In a follow-up email, Shephard advised Jim to contact PBOT’s specifications manager if he’d like to pursue a formal change to the policy. “Please remember though,” Shepard added, “all proposed changes must take into account both worker and public safety.”

Here’s how Jim sees it:

“It’s my belief that larger gaps should be along the short end of the rectangle (perpendicular to traffic direction) to allow for the needed leverage for installation/removal. I also feel that a smaller gap is required for the longer edge of the rectangle (parallel to traffic). Is it really necessary for gaps as much as 7/8ths of an inch (parallel to traffic) to allow for removal and maintenance?”

This is an interesting issue. Is the way workers remove a storm drain grate more important than fixing what is clearly a safety hazard to road users? Does PBOT have places on the roadway where they’d advise people driving cars to avoid due to safety concerns?

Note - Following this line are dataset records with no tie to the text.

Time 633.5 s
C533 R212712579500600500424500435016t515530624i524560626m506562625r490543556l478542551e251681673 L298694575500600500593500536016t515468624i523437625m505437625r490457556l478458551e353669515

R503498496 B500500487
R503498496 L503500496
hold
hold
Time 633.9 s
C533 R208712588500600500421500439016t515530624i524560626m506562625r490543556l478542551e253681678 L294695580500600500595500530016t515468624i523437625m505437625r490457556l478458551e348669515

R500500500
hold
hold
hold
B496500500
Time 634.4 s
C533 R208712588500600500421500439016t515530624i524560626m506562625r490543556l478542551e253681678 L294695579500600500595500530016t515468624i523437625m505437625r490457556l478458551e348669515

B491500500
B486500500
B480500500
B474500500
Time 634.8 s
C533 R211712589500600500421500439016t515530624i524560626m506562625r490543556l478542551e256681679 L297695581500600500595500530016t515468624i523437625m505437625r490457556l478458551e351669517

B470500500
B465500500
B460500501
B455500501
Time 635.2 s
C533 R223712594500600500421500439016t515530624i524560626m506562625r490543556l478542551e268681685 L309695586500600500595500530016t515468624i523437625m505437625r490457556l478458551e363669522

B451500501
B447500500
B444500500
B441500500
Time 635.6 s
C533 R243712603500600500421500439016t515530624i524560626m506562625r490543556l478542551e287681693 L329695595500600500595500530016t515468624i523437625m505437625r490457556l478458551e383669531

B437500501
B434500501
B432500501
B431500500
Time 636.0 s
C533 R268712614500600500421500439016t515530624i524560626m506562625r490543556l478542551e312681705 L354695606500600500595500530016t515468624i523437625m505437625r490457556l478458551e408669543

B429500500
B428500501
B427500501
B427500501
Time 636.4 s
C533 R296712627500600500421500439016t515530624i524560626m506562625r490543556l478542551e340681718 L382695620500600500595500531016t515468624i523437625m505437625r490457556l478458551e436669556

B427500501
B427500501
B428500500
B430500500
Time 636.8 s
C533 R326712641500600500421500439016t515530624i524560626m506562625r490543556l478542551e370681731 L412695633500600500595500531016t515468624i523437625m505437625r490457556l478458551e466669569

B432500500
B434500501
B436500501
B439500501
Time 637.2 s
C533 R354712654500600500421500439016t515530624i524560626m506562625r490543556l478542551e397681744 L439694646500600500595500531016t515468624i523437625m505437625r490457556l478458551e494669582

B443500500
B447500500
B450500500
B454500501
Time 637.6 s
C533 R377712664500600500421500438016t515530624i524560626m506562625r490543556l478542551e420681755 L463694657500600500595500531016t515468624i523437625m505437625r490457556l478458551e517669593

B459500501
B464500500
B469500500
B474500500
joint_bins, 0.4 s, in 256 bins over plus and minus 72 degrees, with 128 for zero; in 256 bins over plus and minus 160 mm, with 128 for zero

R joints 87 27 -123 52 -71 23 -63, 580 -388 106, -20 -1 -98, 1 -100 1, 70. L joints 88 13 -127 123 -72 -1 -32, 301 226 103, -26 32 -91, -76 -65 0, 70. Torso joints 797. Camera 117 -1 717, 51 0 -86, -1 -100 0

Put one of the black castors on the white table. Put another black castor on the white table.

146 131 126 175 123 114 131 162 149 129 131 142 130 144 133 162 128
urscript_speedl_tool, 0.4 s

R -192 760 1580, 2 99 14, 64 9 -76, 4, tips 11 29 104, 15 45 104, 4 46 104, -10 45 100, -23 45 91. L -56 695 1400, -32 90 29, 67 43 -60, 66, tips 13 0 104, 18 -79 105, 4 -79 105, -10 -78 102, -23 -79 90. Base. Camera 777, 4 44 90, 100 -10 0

NOTE: We love your comments and work hard to ensure they are productive, considerate, and welcoming of all perspectives. Disagreements are encouraged, but only if done with tact and respect. If you see a mean or inappropriate comment, please contact us and we'll take a look at it right away. Also, if you comment frequently, please consider holding your thoughts so that others can step forward. Thank you — Jonathan

  • Mindful Cyclist April 19, 2012 at 2:10 pm

    I notice on E Burnside (say between 47th and 67th) the storm drains sit down underneath the pavement and it creates a hole that would be unsafe to go over at a decent speed. Burnside is actually a nice wide street and okay to ride on when it is not rush hour because there is plenty of room for cars to go around, but I do need to go around those indentions and at rush hour, it can be quite hairy.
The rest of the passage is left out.